The red zone numbers are the difference makers. The Super Bowl teams were always near the top of those categories.
 
The red zone numbers are the difference makers. The Super Bowl teams were always near the top of those categories.

I think the third down numbers are more alarming. Get some stops on third and teams are in the red zone a whole lot less.
 
I think the third down numbers are more alarming. Get some stops on third and teams are in the red zone a whole lot less.
I'd bet the 3rd down and red zone numbers often move together, they take a similar skill set.

I wonder what the red zone offense numbers were in the second half. Cassel had 7 TDs in the first 8 games and 14 TDs in the last 8 games.
 
I wonder what the red zone offense numbers were in the second half. Cassel had 7 TDs in the first 8 games and 14 TDs in the last 8 games.

Yeah, but it would be hard to trust those second-half numbers as solid indication of improvement because of who we played against. The Oakland and Arizona blowouts really skewed things. There's no arguing the fact that Cassel and the offense definitely did click better as things went along, but certain things bugged me, like Cassel and Moss never really getting on the same page together.
 
The Oakland and Arizona blowouts really skewed things.
Oakland was 10th in the league in Yards against via the pass, 12th in QB rating against and allowed 16 passing TDs in the 15 not Patriots games while Cassel threw 4 against them.
 
Oakland was 10th in the league in Yards against via the pass, 12th in QB rating against and allowed 16 passing TDs in the 15 not Patriots games while Cassel threw 4 against them.
re: the part I bolded, bad teams can often look good in this stat because they are playing from behind so much that other teams are calling a higher percentage of running plays against them. I didn't look up the stats but it wouldn't surprise me if that was the case.

Regarding the +1 in net takeaways, I wonder how the individual numbers (22 takeaways and 21 giveaways) would rank? My guess is that they were both on the low side - i.e. we didn't take the ball away very much but we didn't give it away much either. So, one bad stat is offset by one good one. My impression (again, without looking things up) was that this team had far fewer takeaways than other Patriots defenses of recent years (2002 and 2005 excepted).
 
re: the part I bolded, bad teams can often look good in this stat because they are playing from behind so much that other teams are calling a higher percentage of running plays against them. I didn't look up the stats but it wouldn't surprise me if that was the case.
I don't disagree and I'm not claiming the Raiders are a great pass defense but it's also questionable to claim them as a pass defense which skewed Cassel's passing in his favor.
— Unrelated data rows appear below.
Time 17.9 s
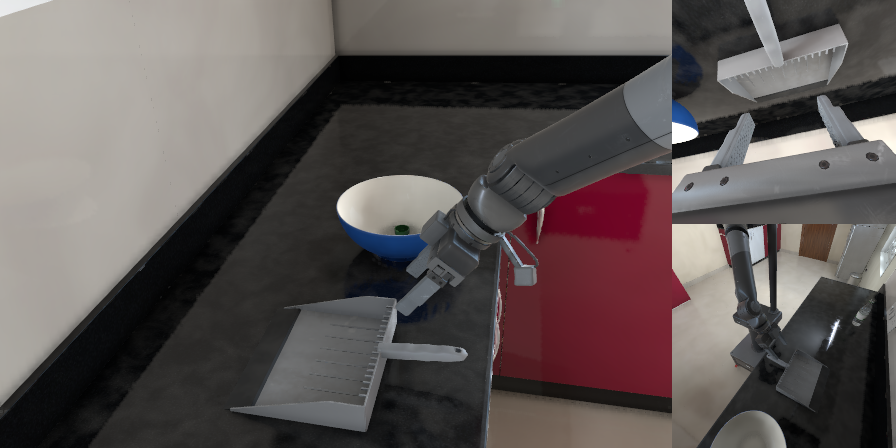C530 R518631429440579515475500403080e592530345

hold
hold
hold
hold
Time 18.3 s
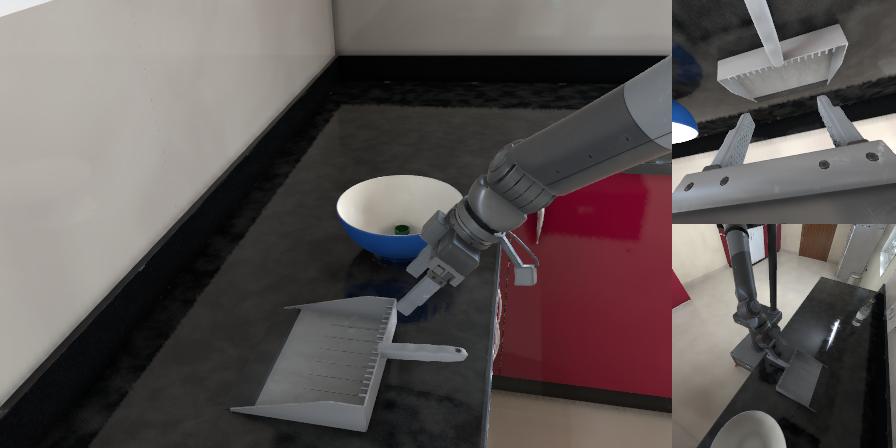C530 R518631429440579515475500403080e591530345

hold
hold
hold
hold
Not to mention the last three games were in the rain, snow and huge winds.
 
I don't disagree and I'm not claiming the Raiders are a great pass defense but it's also questionable to claim them as a pass defense which skewed Cassel's passing in his favor. Not to mention the last three games were in the rain, snow and huge winds.
I'm not disagreeing either... your main point is well taken. I was just quibbling over citing Oakland's passing yards allowed as evidence of it.
 
Super Bowl champs usually limit trips to the red zone. Super Bowl champs tend to give up fewer points.

I would like to see better red zone defense. However, trips to the red zone is a better indication. What would you rather have:

20 redzone trips with 75% touchdowns
70 redzone trips with 50 touchdowns

In reality, the lack of redzone conversions by our offense in the first half was more relavent than our red zone defense.
 
Red Zone defense was far and away our most glaring problem this year (non Brady's knee division), and it's unsurprising (comforting isn't the right word) to see that born out in the stats. I'd expect this to be THE major focus in both offseason acquisitions and heading into next year.